问题导读
1、使用MapReduce如何统计某个号码被哪些号码呼叫了?
2、解决思想是什么?
问题描述:统计某个号码被哪些号码呼叫了
输入文件如下:
- 13588888888 112
- 13678987879 13509098987
- 18987655436 110
- 2543789 112
- 15699807656 110
- 011-678987 112
复制代码
说明:每一行为一条电话通话记录,左边的号码(记为a)打给右边的号码(记为b号码),中间用空格隔开
要求:
将以上文件以如下格式输出:
- 110 18987655436|15699807656
- 112 13588888888|011-678987
- 13509098987 13678987879
复制代码
说明:左边为被呼叫的号码b,右边为呼叫b的号码a以"|"分割
解决思想很简单:Map中将a,b号码分割key为b,value为a写入context
Reduce中将values以"|"迭代分割
不多说(十二点了....),下面代码可在装有mapreduce插件的Eclipse中执行,也可先编译class文件,在打成jar包运行(代码中有提示,不过这对于初学者有些困难)不会的同学可以在下面评论,或加我QQ:1106373297,备注:hadoop学习
很经典的一段代码,哈哈
控制台输出结果:
- ........
- /07/09 08:42:04 INFO mapred.JobClient: Combine input records=0
- 14/07/09 08:42:04 INFO mapred.JobClient: Reduce input records=5
- 14/07/09 08:42:04 INFO mapred.JobClient: Reduce input groups=3
- 14/07/09 08:42:04 INFO mapred.JobClient: Combine output records=0
- 14/07/09 08:42:04 INFO mapred.JobClient: Physical memory (bytes) snapshot=0
- 14/07/09 08:42:04 INFO mapred.JobClient: Reduce output records=5
- 14/07/09 08:42:04 INFO mapred.JobClient: Virtual memory (bytes) snapshot=0
- 14/07/09 08:42:04 INFO mapred.JobClient: Map output records=5
- 任务名称:ReverseIndex
- 任务成功:是
- 输入行数:6
- 输出行数:5
- 跳过的行:1
- 任务开始:2014-07-09 08:41:55
- 任务结束:2014-07-09 08:42:04
- 任务耗时:0.15313333 分钟
复制代码
下面是其代码实现:
- import java.io.IOException;
- import java.text.DateFormat;
- import java.text.SimpleDateFormat;
- import java.util.Date;
-
-
- import org.apache.hadoop.conf.Configuration;
- import org.apache.hadoop.conf.Configured;
- import org.apache.hadoop.fs.Path;
- import org.apache.hadoop.io.*;
- import org.apache.hadoop.mapreduce.*;
- import org.apache.hadoop.mapreduce.lib.input.FileInputFormat;
- import org.apache.hadoop.mapreduce.lib.output.FileOutputFormat;
- import org.apache.hadoop.mapreduce.lib.output.TextOutputFormat;
- import org.apache.hadoop.util.Tool;
- import org.apache.hadoop.util.ToolRunner;
-
-
- public class ReverseIndex extends Configured implements Tool {
-
-
- enum Counter {
- LINESKIP, // 出错的行
- }
-
-
- public static class Map extends Mapper<LongWritable,Text,Text,Text> {
- public void map(LongWritable key, Text value, Context context)
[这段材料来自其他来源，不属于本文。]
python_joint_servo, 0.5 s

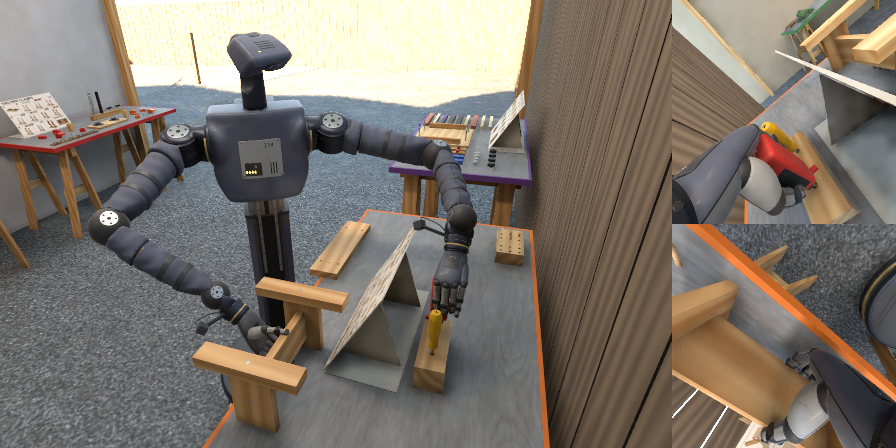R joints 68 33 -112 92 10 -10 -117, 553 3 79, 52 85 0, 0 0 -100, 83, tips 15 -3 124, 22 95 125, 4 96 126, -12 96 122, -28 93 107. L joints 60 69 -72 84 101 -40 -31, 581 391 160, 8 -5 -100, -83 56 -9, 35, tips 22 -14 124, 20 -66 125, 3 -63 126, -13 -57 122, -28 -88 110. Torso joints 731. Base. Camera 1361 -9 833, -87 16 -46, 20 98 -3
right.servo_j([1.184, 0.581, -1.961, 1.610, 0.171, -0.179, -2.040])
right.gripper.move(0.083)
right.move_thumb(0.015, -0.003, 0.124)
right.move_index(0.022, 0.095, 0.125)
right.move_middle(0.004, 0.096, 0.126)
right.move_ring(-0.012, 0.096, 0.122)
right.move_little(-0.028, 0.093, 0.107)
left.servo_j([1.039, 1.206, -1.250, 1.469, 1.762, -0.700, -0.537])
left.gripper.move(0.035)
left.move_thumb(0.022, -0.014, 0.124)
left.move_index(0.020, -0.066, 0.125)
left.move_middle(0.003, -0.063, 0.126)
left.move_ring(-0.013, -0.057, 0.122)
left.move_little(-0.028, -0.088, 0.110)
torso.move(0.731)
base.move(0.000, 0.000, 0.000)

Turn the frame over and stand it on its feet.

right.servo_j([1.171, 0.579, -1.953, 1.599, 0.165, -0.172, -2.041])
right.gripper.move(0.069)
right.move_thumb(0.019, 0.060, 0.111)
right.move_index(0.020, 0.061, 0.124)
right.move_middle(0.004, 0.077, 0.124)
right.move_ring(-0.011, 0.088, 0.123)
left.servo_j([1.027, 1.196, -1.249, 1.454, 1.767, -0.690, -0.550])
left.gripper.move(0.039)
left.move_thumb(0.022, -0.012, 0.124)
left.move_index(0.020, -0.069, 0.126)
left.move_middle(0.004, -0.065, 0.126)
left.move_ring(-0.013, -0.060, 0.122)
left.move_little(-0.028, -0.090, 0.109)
- throws IOException, InterruptedException {
- String line = value.toString(); // 读取源数据
- try{
- // 数据处理
- String[] lineSplit = line.split(" ");
- String anum = lineSplit[0];
- String bnum = lineSplit[1];
- context.write(new Text(bnum), new Text(anum)); // 输出
-
- } catch (java.lang.ArrayIndexOutOfBoundsException e) {
- context.getCounter(Counter.LINESKIP).increment(1); // 出错hang计数器+1
- return;
- }
- }
- }
-
-
- public static class Reduce extends Reducer {
- public void reduce(Text key, Iterable<Text> values, Context context)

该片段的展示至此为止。